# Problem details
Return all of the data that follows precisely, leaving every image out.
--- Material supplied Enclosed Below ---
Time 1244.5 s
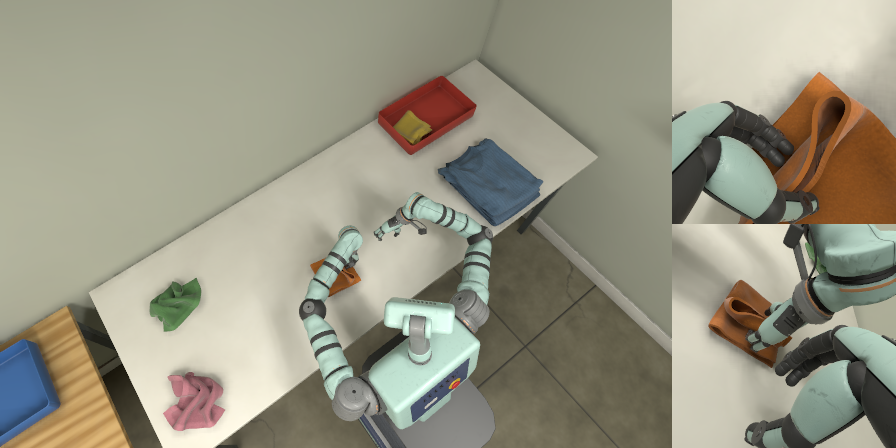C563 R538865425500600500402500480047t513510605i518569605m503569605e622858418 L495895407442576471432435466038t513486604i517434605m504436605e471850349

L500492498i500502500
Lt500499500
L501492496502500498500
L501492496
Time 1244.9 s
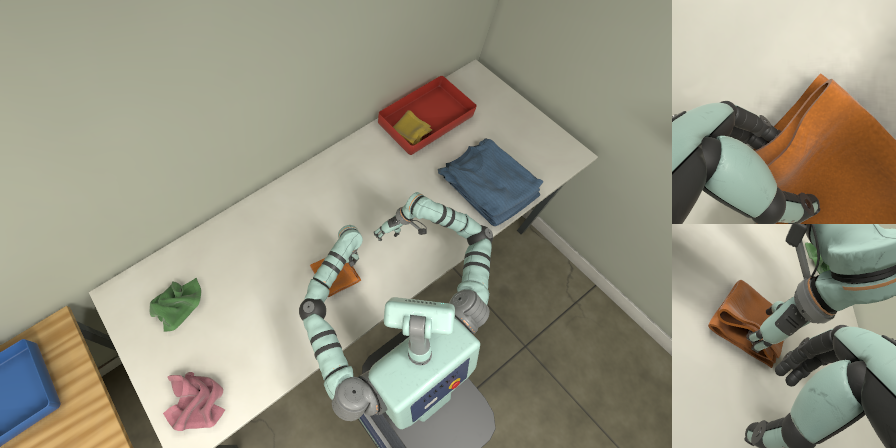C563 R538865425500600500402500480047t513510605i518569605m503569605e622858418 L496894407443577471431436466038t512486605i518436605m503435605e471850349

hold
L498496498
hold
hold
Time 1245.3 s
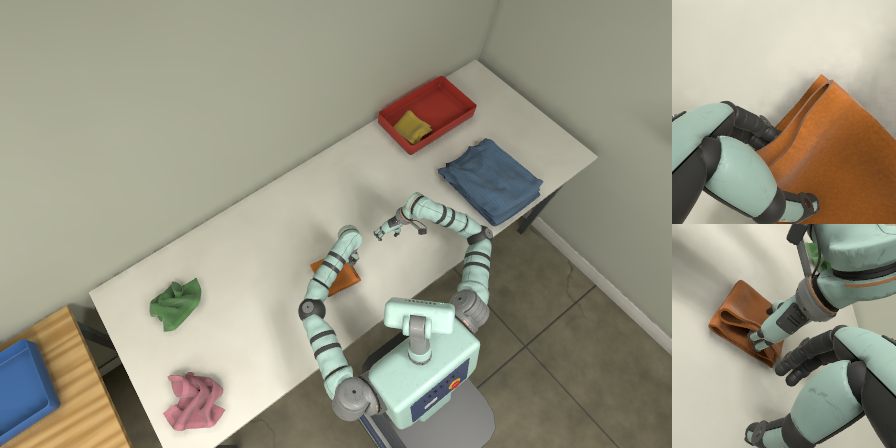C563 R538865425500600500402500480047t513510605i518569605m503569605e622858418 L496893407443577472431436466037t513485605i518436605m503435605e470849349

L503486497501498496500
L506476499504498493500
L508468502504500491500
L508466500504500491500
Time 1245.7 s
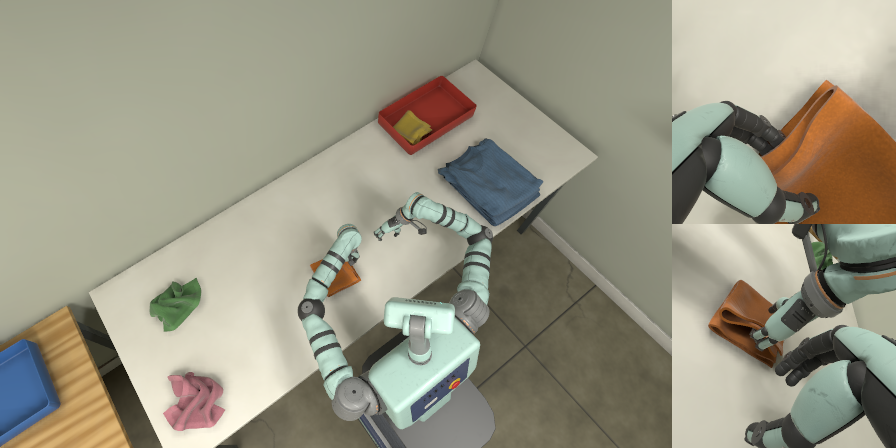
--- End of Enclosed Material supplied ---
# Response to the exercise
Time 1244.5 s
C563 R538865425500600500402500480047t513510605i518569605m503569605e622858418 L495895407442576471432435466038t513486604i517434605m504436605e471850349

L500492498i500502500
Lt500499500
L501492496502500498500
L501492496
Time 1244.9 s
C563 R538865425500600500402500480047t513510605i518569605m503569605e622858418 L496894407443577471431436466038t512486605i518436605m503435605e471850349

hold
L498496498
hold
hold
Time 1245.3 s
C563 R538865425500600500402500480047t513510605i518569605m503569605e622858418 L496893407443577472431436466037t513485605i518436605m503435605e470849349

L503486497501498496500
L506476499504498493500
L508468502504500491500
L508466500504500491500
Time 1245.7 s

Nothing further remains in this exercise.